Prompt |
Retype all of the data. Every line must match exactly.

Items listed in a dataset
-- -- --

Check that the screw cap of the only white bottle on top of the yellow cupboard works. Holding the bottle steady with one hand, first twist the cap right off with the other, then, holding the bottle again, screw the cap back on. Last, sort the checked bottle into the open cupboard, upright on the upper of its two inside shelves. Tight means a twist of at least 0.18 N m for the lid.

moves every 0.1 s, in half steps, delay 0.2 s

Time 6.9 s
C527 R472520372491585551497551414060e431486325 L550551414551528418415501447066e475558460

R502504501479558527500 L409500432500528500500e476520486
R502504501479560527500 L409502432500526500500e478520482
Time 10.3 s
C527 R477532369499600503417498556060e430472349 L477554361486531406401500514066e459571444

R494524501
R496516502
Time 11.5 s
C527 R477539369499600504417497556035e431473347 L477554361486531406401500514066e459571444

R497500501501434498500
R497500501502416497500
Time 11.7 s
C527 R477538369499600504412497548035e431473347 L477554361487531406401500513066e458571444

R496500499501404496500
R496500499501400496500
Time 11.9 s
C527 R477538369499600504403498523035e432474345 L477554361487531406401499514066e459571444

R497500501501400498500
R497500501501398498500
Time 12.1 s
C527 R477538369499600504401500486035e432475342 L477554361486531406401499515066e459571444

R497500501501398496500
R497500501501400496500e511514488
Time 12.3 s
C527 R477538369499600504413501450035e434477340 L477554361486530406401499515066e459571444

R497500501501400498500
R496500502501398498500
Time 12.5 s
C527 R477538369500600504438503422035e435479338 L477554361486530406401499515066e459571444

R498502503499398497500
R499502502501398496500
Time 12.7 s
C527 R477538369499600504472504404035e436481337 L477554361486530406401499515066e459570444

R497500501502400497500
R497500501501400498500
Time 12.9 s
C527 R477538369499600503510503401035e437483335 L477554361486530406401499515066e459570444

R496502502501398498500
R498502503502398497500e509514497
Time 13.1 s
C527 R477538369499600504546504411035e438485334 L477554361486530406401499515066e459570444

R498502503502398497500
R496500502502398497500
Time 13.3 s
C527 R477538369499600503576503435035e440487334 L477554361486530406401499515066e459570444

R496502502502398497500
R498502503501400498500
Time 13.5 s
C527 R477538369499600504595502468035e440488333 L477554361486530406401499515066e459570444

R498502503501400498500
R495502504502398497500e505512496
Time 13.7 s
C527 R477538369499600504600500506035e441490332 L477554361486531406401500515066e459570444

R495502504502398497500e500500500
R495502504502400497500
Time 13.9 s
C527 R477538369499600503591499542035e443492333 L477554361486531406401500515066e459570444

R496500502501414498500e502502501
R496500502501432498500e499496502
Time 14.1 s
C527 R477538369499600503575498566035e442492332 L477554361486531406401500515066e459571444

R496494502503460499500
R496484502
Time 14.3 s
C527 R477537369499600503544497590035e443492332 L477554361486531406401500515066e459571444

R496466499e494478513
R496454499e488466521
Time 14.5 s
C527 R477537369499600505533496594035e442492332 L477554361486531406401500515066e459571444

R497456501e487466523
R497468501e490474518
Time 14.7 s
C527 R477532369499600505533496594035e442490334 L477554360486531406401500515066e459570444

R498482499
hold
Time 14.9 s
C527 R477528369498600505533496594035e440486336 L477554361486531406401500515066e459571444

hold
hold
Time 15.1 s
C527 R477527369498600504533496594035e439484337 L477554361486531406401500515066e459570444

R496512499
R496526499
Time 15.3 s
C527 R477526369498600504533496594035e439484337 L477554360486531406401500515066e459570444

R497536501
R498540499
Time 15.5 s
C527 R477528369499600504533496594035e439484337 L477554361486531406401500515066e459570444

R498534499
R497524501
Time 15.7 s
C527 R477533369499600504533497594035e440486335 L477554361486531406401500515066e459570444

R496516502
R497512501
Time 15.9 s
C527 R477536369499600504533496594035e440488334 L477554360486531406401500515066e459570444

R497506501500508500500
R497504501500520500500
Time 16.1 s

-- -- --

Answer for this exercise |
Check that the screw cap of the only white bottle on top of the yellow cupboard works. Holding the bottle steady with one hand, first twist the cap right off with the other, then, holding the bottle again, screw the cap back on. Last, sort the checked bottle into the open cupboard, upright on the upper of its two inside shelves. Tight means a twist of at least 0.18 N m for the lid.

moves every 0.1 s, in half steps, delay 0.2 s

Time 6.9 s
C527 R472520372491585551497551414060e431486325 L550551414551528418415501447066e475558460

R502504501479558527500 L409500432500528500500e476520486
R502504501479560527500 L409502432500526500500e478520482
Time 10.3 s
C527 R477532369499600503417498556060e430472349 L477554361486531406401500514066e459571444

R494524501
R496516502
Time 11.5 s
C527 R477539369499600504417497556035e431473347 L477554361486531406401500514066e459571444

R497500501501434498500
R497500501502416497500
Time 11.7 s
C527 R477538369499600504412497548035e431473347 L477554361487531406401500513066e458571444

R496500499501404496500
R496500499501400496500
Time 11.9 s
C527 R477538369499600504403498523035e432474345 L477554361487531406401499514066e459571444

R497500501501400498500
R497500501501398498500
Time 12.1 s
C527 R477538369499600504401500486035e432475342 L477554361486531406401499515066e459571444

R497500501501398496500
R497500501501400496500e511514488
Time 12.3 s
C527 R477538369499600504413501450035e434477340 L477554361486530406401499515066e459571444

R497500501501400498500
R496500502501398498500
Time 12.5 s
C527 R477538369500600504438503422035e435479338 L477554361486530406401499515066e459571444

R498502503499398497500
R499502502501398496500
Time 12.7 s
C527 R477538369499600504472504404035e436481337 L477554361486530406401499515066e459570444

R497500501502400497500
R497500501501400498500
Time 12.9 s
C527 R477538369499600503510503401035e437483335 L477554361486530406401499515066e459570444

R496502502501398498500
R498502503502398497500e509514497
Time 13.1 s
C527 R477538369499600504546504411035e438485334 L477554361486530406401499515066e459570444

R498502503502398497500
R496500502502398497500
Time 13.3 s
C527 R477538369499600503576503435035e440487334 L477554361486530406401499515066e459570444

R496502502502398497500
R498502503501400498500
Time 13.5 s
C527 R477538369499600504595502468035e440488333 L477554361486530406401499515066e459570444

R498502503501400498500
R495502504502398497500e505512496
Time 13.7 s
C527 R477538369499600504600500506035e441490332 L477554361486531406401500515066e459570444

R495502504502398497500e500500500
R495502504502400497500
Time 13.9 s
C527 R477538369499600503591499542035e443492333 L477554361486531406401500515066e459570444

R496500502501414498500e502502501
R496500502501432498500e499496502
Time 14.1 s
C527 R477538369499600503575498566035e442492332 L477554361486531406401500515066e459571444

R496494502503460499500
R496484502
Time 14.3 s
C527 R477537369499600503544497590035e443492332 L477554361486531406401500515066e459571444

R496466499e494478513
R496454499e488466521
Time 14.5 s
C527 R477537369499600505533496594035e442492332 L477554361486531406401500515066e459571444

R497456501e487466523
R497468501e490474518
Time 14.7 s
C527 R477532369499600505533496594035e442490334 L477554360486531406401500515066e459570444

R498482499
hold
Time 14.9 s
C527 R477528369498600505533496594035e440486336 L477554361486531406401500515066e459571444

hold
hold
Time 15.1 s
C527 R477527369498600504533496594035e439484337 L477554361486531406401500515066e459570444

R496512499
R496526499
Time 15.3 s
C527 R477526369498600504533496594035e439484337 L477554360486531406401500515066e459570444

R497536501
R498540499
Time 15.5 s
C527 R477528369499600504533496594035e439484337 L477554361486531406401500515066e459570444

R498534499
R497524501
Time 15.7 s
C527 R477533369499600504533497594035e440486335 L477554361486531406401500515066e459570444

R496516502
R497512501
Time 15.9 s
C527 R477536369499600504533496594035e440488334 L477554360486531406401500515066e459570444

R497506501500508500500
R497504501500520500500
Time 16.1 s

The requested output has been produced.